Chart talk: Major markets technical overview video

Chart talk: Technical & fundamental highlights

EURUSD – technical overview

The market has gone parabolic, surging through several short-term resistance levels to break to a fresh multi-month high above 1.1467. Daily studies are now starting to look a little stretched and the market could be poised for a bearish resumption in the sessions ahead. A daily close above 1.1500 would negate this possibility and open a more significant structural shift. However, inability to close above 1.1500 will keep the focus on the downside.

Bloodbath Intensifies in Monday Trade

  • R2 1.1550 – Mid-Figure – Medium
  • R1 1.1499 – 24Aug high – Strong
  • S1 1.1370 – 24Aug low – Medium
  • S2 1.1230 – 21Aug low – Strong

EURUSD – fundamental overview

The Euro has been a standout outperformer in recent trade, with the single currency rocketing higher against the Buck to fresh multi-month highs in the 1.1500 area. The move has been driven off a scaling back in expectations for a Fed rate hike next month, with China deteriorating and global equities under violent pressure. This has shifted yield differentials back in the Euro’s favour a bit and the market is in the process of some repositioning. Still, there is risk these bullish Euro bets may be getting a little ahead of themselves, with the uncertain environment also potentially welcoming stronger safe haven US Dollar flows. Fed Bullard also was out warning against leaving rates too low for too much longer and this could play into price action in a more liquid Monday session. Looking ahead, we get Eurozone and German PMIs followed by some second-tier data in the US. Fed Lockhart is scheduled to speak late in the day.

GBPUSD – technical overview

Setbacks have been very well supported and the market could be looking to carve out a fresh higher low at 1.5350 in favour of the next major upside extension back towards and above the recent 2015 high at 1.5930. Look for a close above 1.5690 on Friday to confirm and accelerate gains. At this point, only back below 1.5350 would negate the constructive outlook and compromise the constructive outlook.

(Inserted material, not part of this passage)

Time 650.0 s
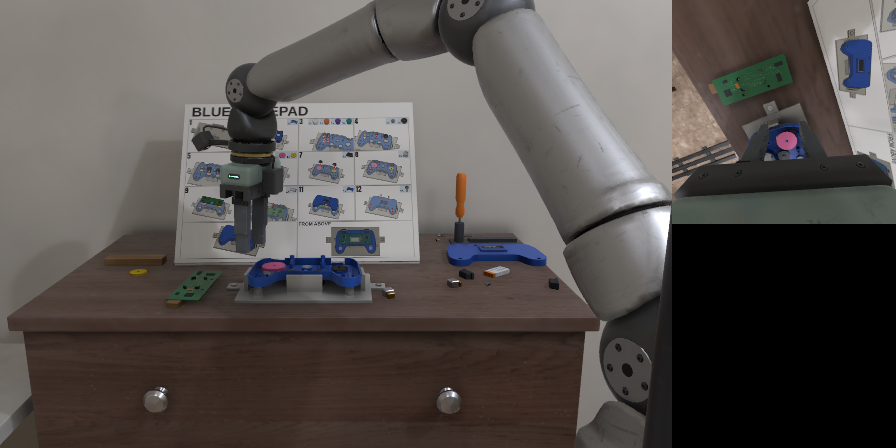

Bloodbath Intensifies in Monday Trade

  • R2 1.5750 – Mid-Figure – Medium
  • R1 1.5723 – 21Aug high – Strong
  • S1 1.5606 – 20Aug low  – Medium
  • S2 1.5562 – 18Aug low  – Strong

GBPUSD – fundamental overview

The Pound continues to be well supported on dips amidst a bout of broad based profit taking on USD long positions. Scaled back expectations for a Fed liftoff have been driving most of the price action, with many believing the Fed will now sit back and do nothing in September, in light of the ongoing slide in OIL prices, lower equities and deteriorating fundamentals in China. Still, with many expecting the Bank of England to be next in line to raise rates behind the Fed, the scaling back in Fed rate hike bets has indirectly weighed on the Pound, with participants also scaling back Bank of England bets. This has prevented the Pound from making any serious upside moves. Additionally, gains have also been tempered by offsetting data last week after UK inflation was hotter, while UK retail sales disappointed . Looking ahead, the economic calendar for Monday is exceptionally thin with no UK data and only second tier data out of the US. Fed Lockhart is scheduled to speak late in the day.

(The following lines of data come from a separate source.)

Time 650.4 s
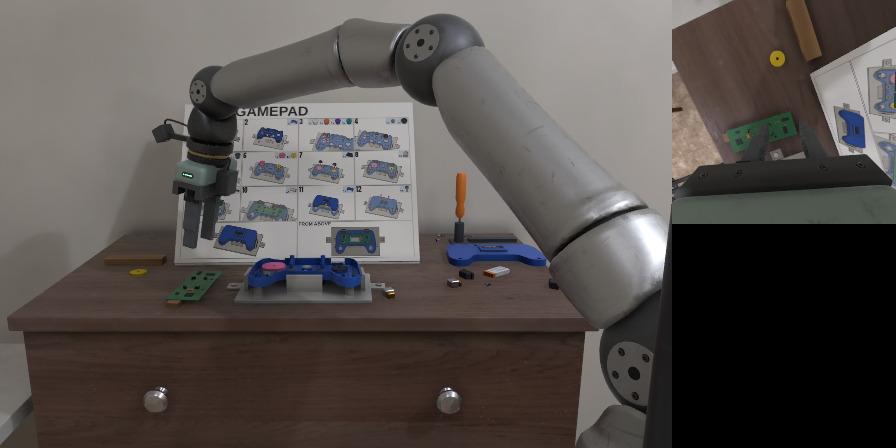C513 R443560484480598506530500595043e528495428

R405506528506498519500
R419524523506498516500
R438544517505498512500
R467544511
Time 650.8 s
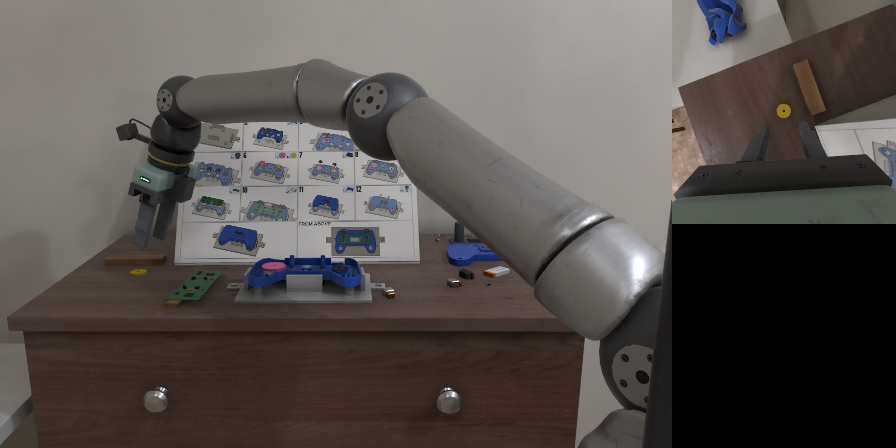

USDJPY – technical overview

Though the broader uptrend remains firmly intact, longer-term studies are now rolling over from overbought and in the process of unwinding those stretched studies. As such, look for deeper setbacks towards 120.00 in the sessions ahead. Friday’s daily close below 123.00 confirms. Ultimately, only a daily close back above 123.50 would force a shift in the outlook.

Bloodbath Intensifies in Monday Trade

  • R2 123.50 – 21Aug high – Strong
  • R1 122.03 – 24Aug high – Medium
  • S1 120.73 – 24Aug low – Medium
  • S2 120.00 – Psychological – Strong

USDJPY – fundamental overview

The Yen has been a strong outperformer in recent trade, with the currency benefitting on two fronts. We have seen a resurgence in demand on the back of scaled back Fed interest rate hike expectations following last week’s more dovish FOMC Minutes. Meanwhile, the sharp drop in global equities has also been fueling demand, with market participants liquidating risk assets and moving back into funding currencies. Looking ahead, there is very little on the economic calendar for Monday and a speech from Fed Lockhart could very well be the biggest event of the day.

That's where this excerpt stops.